Now, I don't think that should happen given that StateRegistry::get_successor_state(const State&, OperatorProxy) takes state2 by const reference. I also don't see a misuse of the StateRegistry here beyond its intended prupose. The issue seems to be triggered by the following lines:

----
state_data_pool.push_back(predecessor.get_buffer()); // Copies buffer of source state
PackedStateBin* buffer = state_data_pool[state_data_pool.size() - 1]; // Get copied buffer sitting at the end of state_data_pool
...
StateID id = insert_id_or_pop_state(); // Removes the buffer created above from state_data_pool if the state is a duplicate
return task_proxy.create_state(*this, id, buffer); // buffer is dangling if the state was a duplicate, accessing it is undefined behaviour
----

In the above example, state3 and state2 will point to the same buffer after insertion of state3 into the registry.
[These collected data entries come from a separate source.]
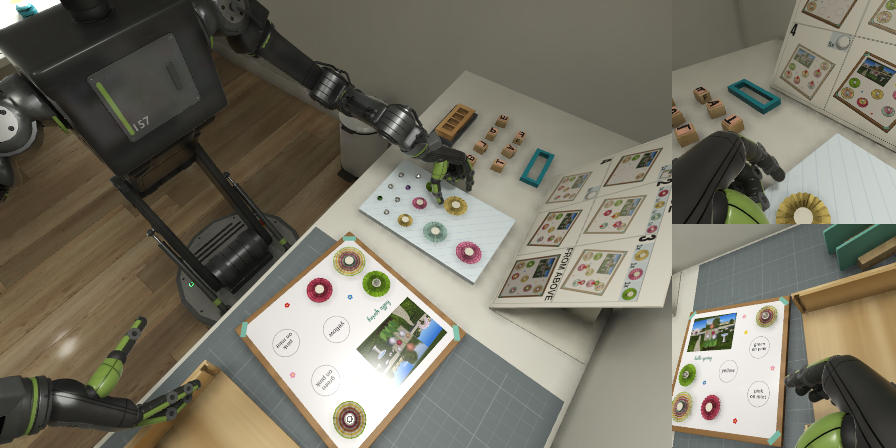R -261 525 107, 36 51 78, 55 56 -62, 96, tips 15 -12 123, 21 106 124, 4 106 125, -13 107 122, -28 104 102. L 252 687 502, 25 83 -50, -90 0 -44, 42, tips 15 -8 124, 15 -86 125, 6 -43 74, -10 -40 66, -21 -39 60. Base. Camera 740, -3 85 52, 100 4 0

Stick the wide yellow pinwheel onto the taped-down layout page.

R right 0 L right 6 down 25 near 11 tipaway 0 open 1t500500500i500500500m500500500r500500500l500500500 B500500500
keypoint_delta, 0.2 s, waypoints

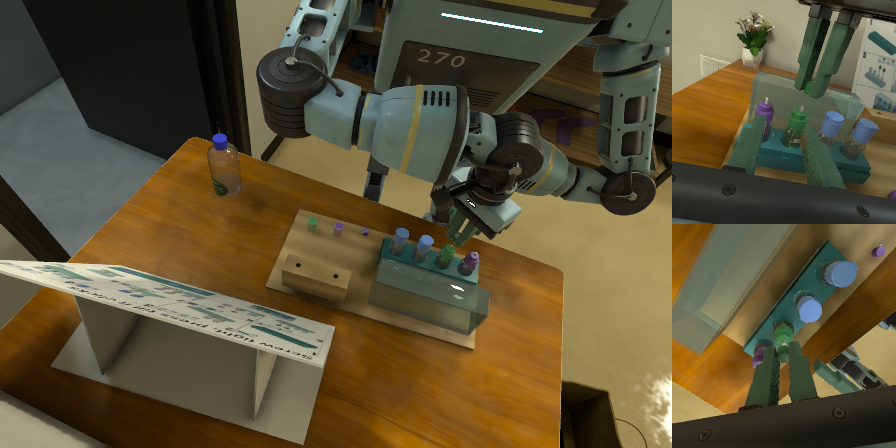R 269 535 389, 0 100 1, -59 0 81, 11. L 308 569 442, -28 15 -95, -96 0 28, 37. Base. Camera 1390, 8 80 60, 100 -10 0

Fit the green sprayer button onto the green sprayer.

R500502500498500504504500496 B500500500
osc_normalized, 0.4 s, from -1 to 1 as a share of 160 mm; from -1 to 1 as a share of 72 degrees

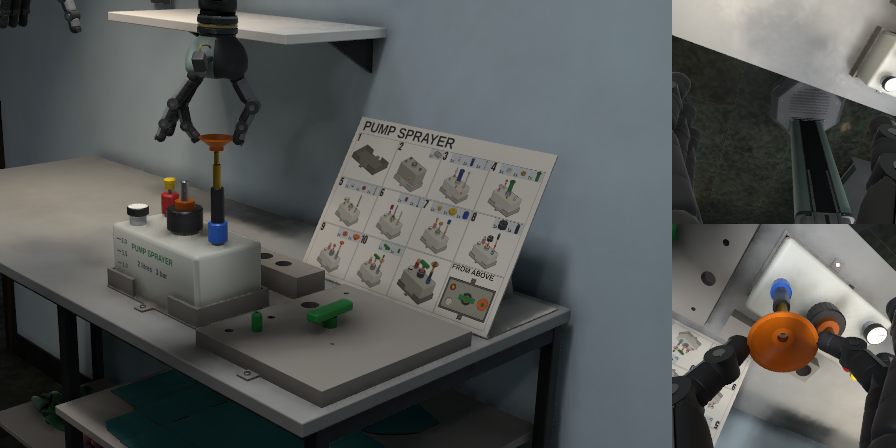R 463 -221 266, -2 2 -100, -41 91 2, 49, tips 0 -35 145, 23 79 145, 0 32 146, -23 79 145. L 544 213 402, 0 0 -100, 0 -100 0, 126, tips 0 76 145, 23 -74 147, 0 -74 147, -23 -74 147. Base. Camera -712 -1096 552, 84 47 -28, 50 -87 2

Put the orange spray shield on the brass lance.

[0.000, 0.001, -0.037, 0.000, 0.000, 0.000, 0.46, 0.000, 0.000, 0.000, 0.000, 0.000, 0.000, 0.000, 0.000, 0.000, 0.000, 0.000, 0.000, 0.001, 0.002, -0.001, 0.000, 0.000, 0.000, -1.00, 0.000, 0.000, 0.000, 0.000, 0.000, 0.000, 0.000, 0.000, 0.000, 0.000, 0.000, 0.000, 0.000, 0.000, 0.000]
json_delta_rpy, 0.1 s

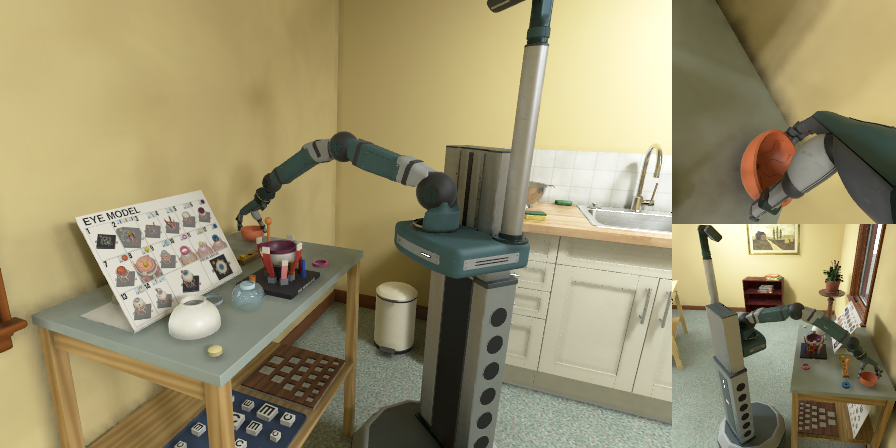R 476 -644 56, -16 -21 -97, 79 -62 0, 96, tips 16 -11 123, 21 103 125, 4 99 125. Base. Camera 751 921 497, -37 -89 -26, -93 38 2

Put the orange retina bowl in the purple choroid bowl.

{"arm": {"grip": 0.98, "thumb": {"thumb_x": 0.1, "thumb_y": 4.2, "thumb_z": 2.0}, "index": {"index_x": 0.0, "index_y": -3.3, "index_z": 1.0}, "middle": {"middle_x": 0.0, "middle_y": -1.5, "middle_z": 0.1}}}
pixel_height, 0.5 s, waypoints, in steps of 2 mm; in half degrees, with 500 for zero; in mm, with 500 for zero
The other methods seem to explicitly use  lookup_state(id) to avoid this behaviour, so that state2 shares the buffer with state1, as they represent the same state.

Created on 2023-09-18.18:59:47 by tkloessner, last changed by silvan.

Summary
I noticed some weird behaviour today when I wanted to implement some automated tests for our student projects in Fast Downward. Consider the following:

StateRegistry state_registry = ...;
OperatorID op1 = ...;
OperatorID op2 = ...;
OperatorID op3 = ...;

State state1 = registry.get_initial_state();
State state2 = state_registry.get_successor_state(state1, op1); // op1 is a self-loop: state1 == state2, no new state registered

assert(state1 == state2); // Assertion passes.

State state3 = state_registry.get_successor_state(state2, op2); // state3 is new

assert(state1 == state2); // Assertion fails.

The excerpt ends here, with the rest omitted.